多分10分以上たってる。本を片手に持ったまま男はぴくりともしない。
(……??借りるのか?つかおきてるのか?……にしても近くで見るとすごいな(笑)睫毛なが…ッテ俺キモッ!)
………。
俺はそいつに話しかけてみた。…べつに綺麗だから話しかけたわけじゃないケド(笑
「なぁ」
「……。」
(あ…シカトな。でもめげないぜ(笑)
「なぁ、おい?」
「…ぇっ!…ぼ、僕?…ですか?」
男はかなり驚いた様子だった。
「その本さ、さっきからもぅ10分くらい眺めてるケド借りんの?」
「ぇっ…あ…僕ぼぉっとしてて、借りないです、ど、どうぞっ!」
男は焦って俺に本を押し付けた。どうやら俺が横にいたコトに話し掛けられて初めて気付いたようだ。
「あ…さんきゅ」
俺がそう言うと男はおどおどしながら首をぶんぶん横に振った。
正面カラ見るともっと綺麗だ(照
ガーゼが当てられてるところ以外にも小さな傷がいくつかあった。すげぇ気になったケドとりあえず黙っとく。
「そ、それぢゃ僕…ぃ、行きますっ」
そう言うと足早に俺の前から立ち去ろうとした。
「…なぁ!」
男の肩がビクッと跳ねる。
なんとなく呼び止めてみたがそのあとが続かない。
男はまたおどおどしながら振り向いた。さっきまで逆光だった光が振り向いた男の顔を照らす。その瞬間俺の心臓が一瞬跳ねたのがわかった。綺麗な眼だった。綺麗な琥珀色だった。

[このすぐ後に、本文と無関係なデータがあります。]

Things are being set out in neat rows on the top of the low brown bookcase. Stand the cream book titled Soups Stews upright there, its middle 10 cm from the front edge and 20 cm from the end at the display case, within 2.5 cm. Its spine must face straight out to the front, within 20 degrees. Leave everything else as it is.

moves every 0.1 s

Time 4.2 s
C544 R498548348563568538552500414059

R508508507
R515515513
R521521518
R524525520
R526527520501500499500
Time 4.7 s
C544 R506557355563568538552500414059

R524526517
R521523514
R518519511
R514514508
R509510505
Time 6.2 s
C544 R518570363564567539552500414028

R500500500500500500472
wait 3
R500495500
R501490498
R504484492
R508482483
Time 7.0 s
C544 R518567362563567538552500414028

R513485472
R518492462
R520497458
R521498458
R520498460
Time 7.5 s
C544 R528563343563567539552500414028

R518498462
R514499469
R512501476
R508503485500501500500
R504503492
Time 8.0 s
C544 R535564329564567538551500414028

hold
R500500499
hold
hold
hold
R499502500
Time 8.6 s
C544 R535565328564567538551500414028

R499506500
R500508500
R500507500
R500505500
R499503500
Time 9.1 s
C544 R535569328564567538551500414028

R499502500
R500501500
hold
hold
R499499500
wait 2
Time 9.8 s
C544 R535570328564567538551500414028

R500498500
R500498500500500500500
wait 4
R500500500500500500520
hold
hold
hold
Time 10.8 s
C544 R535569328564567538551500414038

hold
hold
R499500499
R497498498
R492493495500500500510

男は少し俯き俺の言葉を待っている。焦った俺は意味の分からないコトを口走ってた。
「ぁ…えっとさ…この本明日返しにくるからお前もこいよ!んで次はお前が借りればぃい」
見ず知らずの男にいきなり明日も会おう的なコト言われてわかりましたとはどう考えてもならないだろ…アホか俺は。
男はまた驚いた顔をして俺を見てた。
「や…用事がなければでいいし…無理にとは言わねぇから…あは、はは…」
黙ったままの男にさらに焦り、俺は笑いながら言った…ケド顔がかなり引き攣ってるのが自分でわかった。
「…ぁ…ありがと」
ボソッと呟いた。微かに震えてた。
「おぅっ!」
俺は謎に安心して笑顔になった。次はうまく笑えた。すると男も少し微笑んだ。